WIP: creating file to help debug an error

skrawcz · skrawcz · commit ebad47e093d8 · 2024-03-16T16:35:30.000-07:00
Proof of concept.

TODOs:
 - python dependency logging
 - creating a notebook version of this
 - tests
 - extensions would be to serialize things more effectively
diff --git a/examples/notebook_debug/example_error.py b/examples/notebook_debug/example_error.py
@@ -0,0 +1,11 @@
+def input_function() -> int:
+    return 2
+
+
+def output_function(input_function: int) -> int:
+    return input_function + 1
+
+
+def error_function(input_function: int, output_function: int, input: int) -> int:
+    raise ValueError("This is an error")

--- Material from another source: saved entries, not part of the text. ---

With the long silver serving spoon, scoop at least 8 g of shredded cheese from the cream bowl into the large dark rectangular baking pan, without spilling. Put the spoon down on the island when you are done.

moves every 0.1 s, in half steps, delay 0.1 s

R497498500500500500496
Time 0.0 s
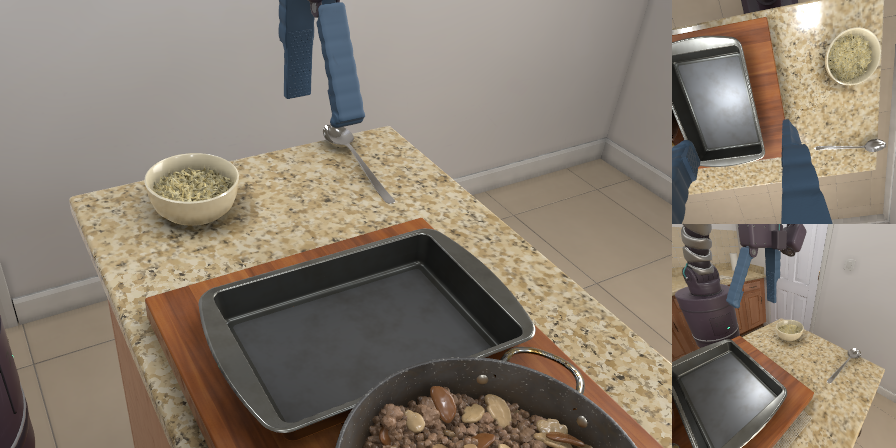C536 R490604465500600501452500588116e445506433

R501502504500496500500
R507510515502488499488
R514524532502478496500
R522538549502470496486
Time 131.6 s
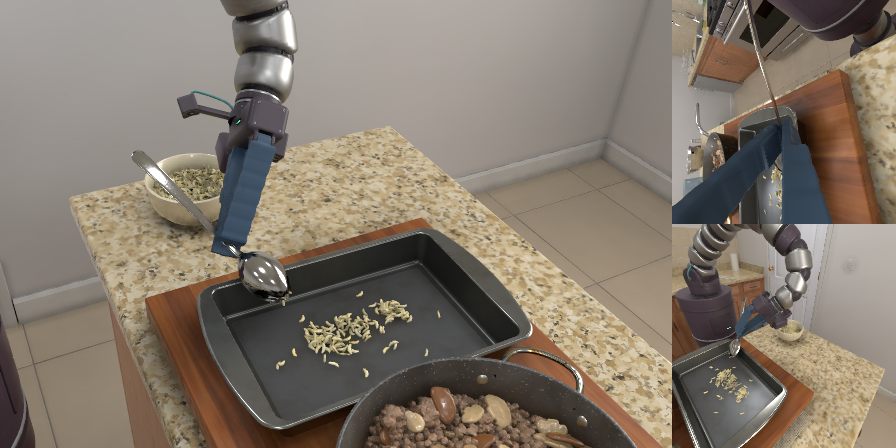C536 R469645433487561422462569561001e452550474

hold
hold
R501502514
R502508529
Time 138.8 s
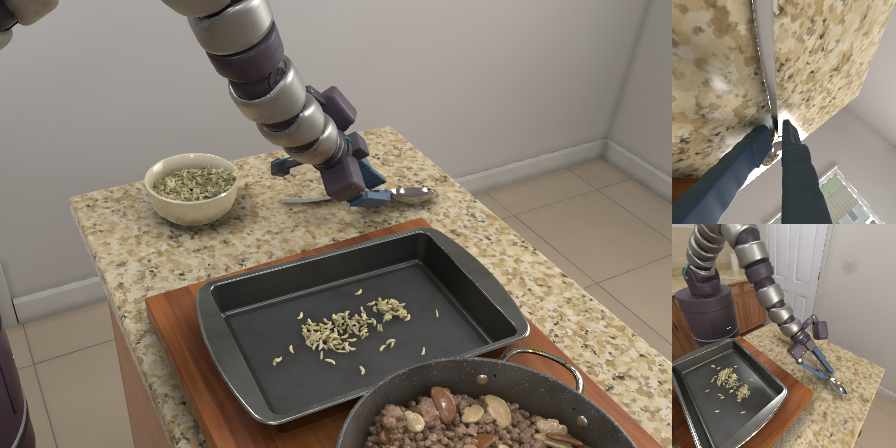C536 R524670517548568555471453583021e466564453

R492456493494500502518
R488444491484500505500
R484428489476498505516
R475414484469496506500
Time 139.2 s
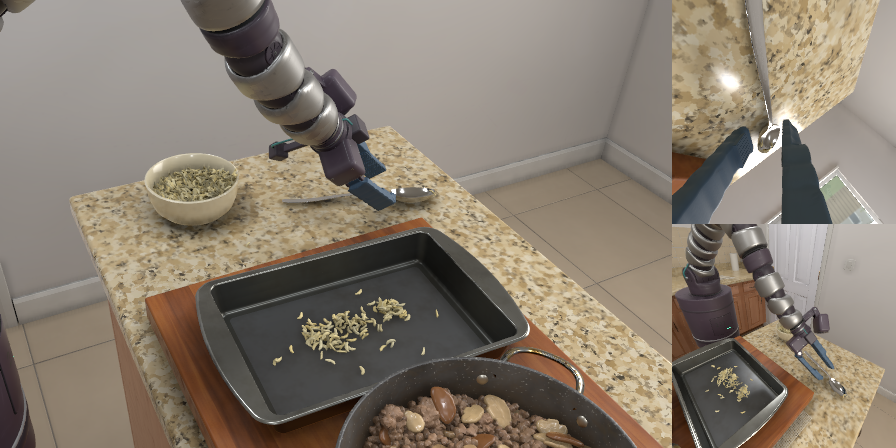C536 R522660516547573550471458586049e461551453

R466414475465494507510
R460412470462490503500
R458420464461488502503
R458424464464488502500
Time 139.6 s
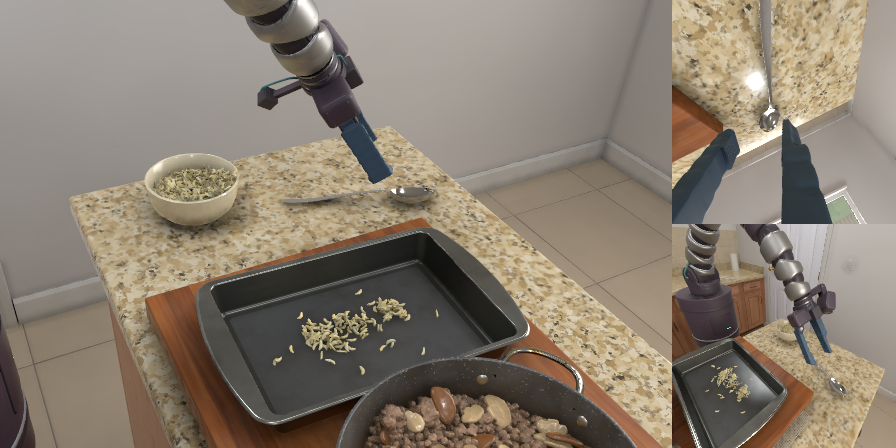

+    return input_function + output_function + input
diff --git a/examples/notebook_debug/notebook_debugger_plugin.py b/examples/notebook_debug/notebook_debugger_plugin.py
@@ -0,0 +1,100 @@
+import inspect
+import logging
+from typing import Any, Callable, Dict, Optional
+
+from hamilton import lifecycle
+
+try:
+    import cloudpickle as pickle
+except ImportError:
+    import pickle
+
+logger = logging.getLogger(__name__)
+
+
+template = """
+try:
+    import cloudpickle as pickle
+except ImportError:
+    import pickle
+
+import {module_name}  # we load this for imports
+
+# let's load the inputs
+with open('{node_name}_inputs.pkl', 'rb') as f:
+    inputs = pickle.load(f)
+
+# the function that errored
+{function_to_debug}
+
+
+# run the function
+{func_name}(**inputs)
+"""
+
+
+class NotebookErrorDebugger(lifecycle.NodeExecutionHook):
+
+    def run_before_node_execution(
+        self,
+        *,
+        node_name: str,
+        node_tags: Dict[str, Any],
+        node_kwargs: Dict[str, Any],
+        node_return_type: type,
+        task_id: Optional[str],
+        run_id: str,
+        node_input_types: Dict[str, Any],
+        **future_kwargs: Any,
+    ):
+        pass
+
+    def run_after_node_execution(
+        self,
+        *,
+        node_name: str,
+        node_tags: Dict[str, Any],
+        node_kwargs: Dict[str, Any],
+        node_return_type: type,
+        result: Any,
+        error: Optional[Exception],
+        success: bool,
+        task_id: Optional[str],
+        run_id: str,
+        originating_function: Callable,
+        **future_kwargs: Any,
+    ):
+        """
+        This function will create the follow in the case of a failure:
+
+        1. It will pickle of the inputs to the function.
+        2. It will create a file with the following:
+            a. it will import the module the function is from -- to cover any imports that need to exist.
+            b. it will load the pickled inputs.
+            c. it will have the code of the function that errored so you can debug it.
+            d. it will then also list python version, hamilton version, and any other relevant package versions for
+            the user to install / have.
+        2. It will then print out where this data has been saved for the user to then debug.
+        """
+        if not success:
+            # pickle the inputs
+            with open(f"{node_name}_inputs.pkl", "wb") as f:
+                pickle.dump(node_kwargs, f)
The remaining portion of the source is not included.